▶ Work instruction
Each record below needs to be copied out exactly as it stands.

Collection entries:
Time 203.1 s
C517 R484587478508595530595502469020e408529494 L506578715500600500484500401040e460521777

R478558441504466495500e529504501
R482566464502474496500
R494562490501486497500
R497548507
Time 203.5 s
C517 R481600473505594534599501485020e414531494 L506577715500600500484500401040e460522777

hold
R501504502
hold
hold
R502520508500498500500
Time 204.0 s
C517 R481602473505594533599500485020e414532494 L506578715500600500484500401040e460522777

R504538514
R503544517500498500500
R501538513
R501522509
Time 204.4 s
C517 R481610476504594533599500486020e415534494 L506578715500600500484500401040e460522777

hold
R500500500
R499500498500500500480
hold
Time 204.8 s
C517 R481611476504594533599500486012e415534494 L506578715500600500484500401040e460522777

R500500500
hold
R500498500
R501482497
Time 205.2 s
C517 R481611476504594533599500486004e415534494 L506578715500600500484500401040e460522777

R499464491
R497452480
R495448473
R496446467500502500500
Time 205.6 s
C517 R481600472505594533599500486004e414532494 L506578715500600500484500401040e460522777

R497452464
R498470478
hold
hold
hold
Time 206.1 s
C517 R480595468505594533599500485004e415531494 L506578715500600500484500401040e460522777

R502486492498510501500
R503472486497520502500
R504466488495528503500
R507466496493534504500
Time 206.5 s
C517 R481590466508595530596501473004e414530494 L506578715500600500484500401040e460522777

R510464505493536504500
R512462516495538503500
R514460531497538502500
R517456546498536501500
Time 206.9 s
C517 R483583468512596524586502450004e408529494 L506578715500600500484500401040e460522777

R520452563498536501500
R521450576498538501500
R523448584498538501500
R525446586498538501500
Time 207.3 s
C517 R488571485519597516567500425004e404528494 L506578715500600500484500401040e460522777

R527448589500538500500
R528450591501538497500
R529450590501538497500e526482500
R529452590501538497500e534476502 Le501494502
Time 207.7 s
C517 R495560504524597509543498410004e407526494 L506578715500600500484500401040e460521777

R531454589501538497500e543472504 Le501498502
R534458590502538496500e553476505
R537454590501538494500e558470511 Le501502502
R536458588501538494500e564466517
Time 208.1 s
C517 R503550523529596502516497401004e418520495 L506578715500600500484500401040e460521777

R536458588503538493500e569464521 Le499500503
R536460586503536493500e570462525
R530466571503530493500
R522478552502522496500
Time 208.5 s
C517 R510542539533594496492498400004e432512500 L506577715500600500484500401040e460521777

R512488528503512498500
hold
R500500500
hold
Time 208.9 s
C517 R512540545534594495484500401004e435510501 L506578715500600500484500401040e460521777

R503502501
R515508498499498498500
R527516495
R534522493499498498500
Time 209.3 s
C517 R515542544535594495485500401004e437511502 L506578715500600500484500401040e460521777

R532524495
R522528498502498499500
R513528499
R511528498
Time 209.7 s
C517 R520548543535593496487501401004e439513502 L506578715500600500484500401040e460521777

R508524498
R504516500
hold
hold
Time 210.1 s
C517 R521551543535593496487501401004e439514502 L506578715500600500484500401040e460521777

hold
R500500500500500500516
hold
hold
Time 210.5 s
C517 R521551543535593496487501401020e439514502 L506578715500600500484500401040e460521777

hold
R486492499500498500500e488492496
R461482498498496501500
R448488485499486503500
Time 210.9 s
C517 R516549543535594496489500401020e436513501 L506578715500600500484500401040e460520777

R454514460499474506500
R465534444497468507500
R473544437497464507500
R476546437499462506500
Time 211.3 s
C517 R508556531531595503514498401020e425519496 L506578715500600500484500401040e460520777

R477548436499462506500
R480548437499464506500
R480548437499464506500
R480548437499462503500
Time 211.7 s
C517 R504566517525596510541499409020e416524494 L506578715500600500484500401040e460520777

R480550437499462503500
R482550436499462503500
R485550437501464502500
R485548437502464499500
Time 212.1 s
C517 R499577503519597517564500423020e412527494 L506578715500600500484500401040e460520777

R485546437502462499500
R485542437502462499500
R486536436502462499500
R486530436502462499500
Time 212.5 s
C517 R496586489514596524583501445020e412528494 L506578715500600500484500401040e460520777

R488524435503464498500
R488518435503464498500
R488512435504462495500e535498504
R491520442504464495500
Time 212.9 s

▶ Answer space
Time 203.1 s
C517 R484587478508595530595502469020e408529494 L506578715500600500484500401040e460521777

R478558441504466495500e529504501
R482566464502474496500
R494562490501486497500
R497548507
Time 203.5 s
C517 R481600473505594534599501485020e414531494 L506577715500600500484500401040e460522777

hold
R501504502
hold
hold
R502520508500498500500
Time 204.0 s
C517 R481602473505594533599500485020e414532494 L506578715500600500484500401040e460522777

R504538514
R503544517500498500500
R501538513
R501522509
Time 204.4 s
C517 R481610476504594533599500486020e415534494 L506578715500600500484500401040e460522777

hold
R500500500
R499500498500500500480
hold
Time 204.8 s
C517 R481611476504594533599500486012e415534494 L506578715500600500484500401040e460522777

R500500500
hold
R500498500
R501482497
Time 205.2 s
C517 R481611476504594533599500486004e415534494 L506578715500600500484500401040e460522777

R499464491
R497452480
R495448473
R496446467500502500500
Time 205.6 s
C517 R481600472505594533599500486004e414532494 L506578715500600500484500401040e460522777

R497452464
R498470478
hold
hold
hold
Time 206.1 s
C517 R480595468505594533599500485004e415531494 L506578715500600500484500401040e460522777

R502486492498510501500
R503472486497520502500
R504466488495528503500
R507466496493534504500
Time 206.5 s
C517 R481590466508595530596501473004e414530494 L506578715500600500484500401040e460522777

R510464505493536504500
R512462516495538503500
R514460531497538502500
R517456546498536501500
Time 206.9 s
C517 R483583468512596524586502450004e408529494 L506578715500600500484500401040e460522777

R520452563498536501500
R521450576498538501500
R523448584498538501500
R525446586498538501500
Time 207.3 s
C517 R488571485519597516567500425004e404528494 L506578715500600500484500401040e460522777

R527448589500538500500
R528450591501538497500
R529450590501538497500e526482500
R529452590501538497500e534476502 Le501494502
Time 207.7 s
C517 R495560504524597509543498410004e407526494 L506578715500600500484500401040e460521777

R531454589501538497500e543472504 Le501498502
R534458590502538496500e553476505
R537454590501538494500e558470511 Le501502502
R536458588501538494500e564466517
Time 208.1 s
C517 R503550523529596502516497401004e418520495 L506578715500600500484500401040e460521777

R536458588503538493500e569464521 Le499500503
R536460586503536493500e570462525
R530466571503530493500
R522478552502522496500
Time 208.5 s
C517 R510542539533594496492498400004e432512500 L506577715500600500484500401040e460521777

R512488528503512498500
hold
R500500500
hold
Time 208.9 s
C517 R512540545534594495484500401004e435510501 L506578715500600500484500401040e460521777

R503502501
R515508498499498498500
R527516495
R534522493499498498500
Time 209.3 s
C517 R515542544535594495485500401004e437511502 L506578715500600500484500401040e460521777

R532524495
R522528498502498499500
R513528499
R511528498
Time 209.7 s
C517 R520548543535593496487501401004e439513502 L506578715500600500484500401040e460521777

R508524498
R504516500
hold
hold
Time 210.1 s
C517 R521551543535593496487501401004e439514502 L506578715500600500484500401040e460521777

hold
R500500500500500500516
hold
hold
Time 210.5 s
C517 R521551543535593496487501401020e439514502 L506578715500600500484500401040e460521777

hold
R486492499500498500500e488492496
R461482498498496501500
R448488485499486503500
Time 210.9 s
C517 R516549543535594496489500401020e436513501 L506578715500600500484500401040e460520777

R454514460499474506500
R465534444497468507500
R473544437497464507500
R476546437499462506500
Time 211.3 s
C517 R508556531531595503514498401020e425519496 L506578715500600500484500401040e460520777

R477548436499462506500
R480548437499464506500
R480548437499464506500
R480548437499462503500
Time 211.7 s
C517 R504566517525596510541499409020e416524494 L506578715500600500484500401040e460520777

R480550437499462503500
R482550436499462503500
R485550437501464502500
R485548437502464499500
Time 212.1 s
C517 R499577503519597517564500423020e412527494 L506578715500600500484500401040e460520777

R485546437502462499500
R485542437502462499500
R486536436502462499500
R486530436502462499500
Time 212.5 s
C517 R496586489514596524583501445020e412528494 L506578715500600500484500401040e460520777

R488524435503464498500
R488518435503464498500
R488512435504462495500e535498504
R491520442504464495500
Time 212.9 s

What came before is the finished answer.